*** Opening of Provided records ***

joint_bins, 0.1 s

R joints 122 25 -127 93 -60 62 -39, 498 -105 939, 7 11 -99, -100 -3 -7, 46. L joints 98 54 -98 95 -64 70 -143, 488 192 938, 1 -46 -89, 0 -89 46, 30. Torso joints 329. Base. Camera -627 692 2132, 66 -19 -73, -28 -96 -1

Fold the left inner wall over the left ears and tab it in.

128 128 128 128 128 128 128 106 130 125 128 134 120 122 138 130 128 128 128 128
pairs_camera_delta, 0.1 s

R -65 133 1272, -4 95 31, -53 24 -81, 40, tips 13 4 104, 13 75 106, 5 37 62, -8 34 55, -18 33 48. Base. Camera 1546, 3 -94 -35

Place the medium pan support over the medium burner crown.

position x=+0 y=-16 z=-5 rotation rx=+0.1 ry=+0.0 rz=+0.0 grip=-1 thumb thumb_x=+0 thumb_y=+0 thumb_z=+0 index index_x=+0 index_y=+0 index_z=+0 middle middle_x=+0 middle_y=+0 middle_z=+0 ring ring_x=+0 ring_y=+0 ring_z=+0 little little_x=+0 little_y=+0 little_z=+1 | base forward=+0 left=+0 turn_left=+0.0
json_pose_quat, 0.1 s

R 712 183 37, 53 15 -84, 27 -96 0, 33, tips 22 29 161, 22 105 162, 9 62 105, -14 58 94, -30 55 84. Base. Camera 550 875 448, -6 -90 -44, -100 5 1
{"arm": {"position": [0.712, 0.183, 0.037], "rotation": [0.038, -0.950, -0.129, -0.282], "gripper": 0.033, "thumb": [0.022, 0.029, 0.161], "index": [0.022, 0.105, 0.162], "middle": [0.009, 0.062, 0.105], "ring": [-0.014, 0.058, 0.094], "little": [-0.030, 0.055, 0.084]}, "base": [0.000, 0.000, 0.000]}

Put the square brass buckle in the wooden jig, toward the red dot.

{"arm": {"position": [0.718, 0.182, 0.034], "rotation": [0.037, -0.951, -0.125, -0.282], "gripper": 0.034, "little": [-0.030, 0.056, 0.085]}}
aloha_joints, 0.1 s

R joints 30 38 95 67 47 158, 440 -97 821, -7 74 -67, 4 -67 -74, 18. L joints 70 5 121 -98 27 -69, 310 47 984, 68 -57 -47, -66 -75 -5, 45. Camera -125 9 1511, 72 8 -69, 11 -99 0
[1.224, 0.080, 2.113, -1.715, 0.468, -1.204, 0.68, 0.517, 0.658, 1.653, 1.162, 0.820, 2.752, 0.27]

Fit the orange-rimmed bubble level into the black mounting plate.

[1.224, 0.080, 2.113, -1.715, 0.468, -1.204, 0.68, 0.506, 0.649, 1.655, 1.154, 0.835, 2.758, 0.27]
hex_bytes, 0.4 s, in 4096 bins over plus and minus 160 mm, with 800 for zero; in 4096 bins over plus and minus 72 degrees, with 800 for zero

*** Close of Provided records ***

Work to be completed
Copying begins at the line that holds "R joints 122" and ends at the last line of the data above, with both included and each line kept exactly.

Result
R joints 122 25 -127 93 -60 62 -39, 498 -105 939, 7 11 -99, -100 -3 -7, 46. L joints 98 54 -98 95 -64 70 -143, 488 192 938, 1 -46 -89, 0 -89 46, 30. Torso joints 329. Base. Camera -627 692 2132, 66 -19 -73, -28 -96 -1

Fold the left inner wall over the left ears and tab it in.

128 128 128 128 128 128 128 106 130 125 128 134 120 122 138 130 128 128 128 128
pairs_camera_delta, 0.1 s

R -65 133 1272, -4 95 31, -53 24 -81, 40, tips 13 4 104, 13 75 106, 5 37 62, -8 34 55, -18 33 48. Base. Camera 1546, 3 -94 -35

Place the medium pan support over the medium burner crown.

position x=+0 y=-16 z=-5 rotation rx=+0.1 ry=+0.0 rz=+0.0 grip=-1 thumb thumb_x=+0 thumb_y=+0 thumb_z=+0 index index_x=+0 index_y=+0 index_z=+0 middle middle_x=+0 middle_y=+0 middle_z=+0 ring ring_x=+0 ring_y=+0 ring_z=+0 little little_x=+0 little_y=+0 little_z=+1 | base forward=+0 left=+0 turn_left=+0.0
json_pose_quat, 0.1 s

R 712 183 37, 53 15 -84, 27 -96 0, 33, tips 22 29 161, 22 105 162, 9 62 105, -14 58 94, -30 55 84. Base. Camera 550 875 448, -6 -90 -44, -100 5 1
{"arm": {"position": [0.712, 0.183, 0.037], "rotation": [0.038, -0.950, -0.129, -0.282], "gripper": 0.033, "thumb": [0.022, 0.029, 0.161], "index": [0.022, 0.105, 0.162], "middle": [0.009, 0.062, 0.105], "ring": [-0.014, 0.058, 0.094], "little": [-0.030, 0.055, 0.084]}, "base": [0.000, 0.000, 0.000]}

Put the square brass buckle in the wooden jig, toward the red dot.

{"arm": {"position": [0.718, 0.182, 0.034], "rotation": [0.037, -0.951, -0.125, -0.282], "gripper": 0.034, "little": [-0.030, 0.056, 0.085]}}
aloha_joints, 0.1 s

R joints 30 38 95 67 47 158, 440 -97 821, -7 74 -67, 4 -67 -74, 18. L joints 70 5 121 -98 27 -69, 310 47 984, 68 -57 -47, -66 -75 -5, 45. Camera -125 9 1511, 72 8 -69, 11 -99 0
[1.224, 0.080, 2.113, -1.715, 0.468, -1.204, 0.68, 0.517, 0.658, 1.653, 1.162, 0.820, 2.752, 0.27]

Fit the orange-rimmed bubble level into the black mounting plate.

[1.224, 0.080, 2.113, -1.715, 0.468, -1.204, 0.68, 0.506, 0.649, 1.655, 1.154, 0.835, 2.758, 0.27]
hex_bytes, 0.4 s, in 4096 bins over plus and minus 160 mm, with 800 for zero; in 4096 bins over plus and minus 72 degrees, with 800 for zero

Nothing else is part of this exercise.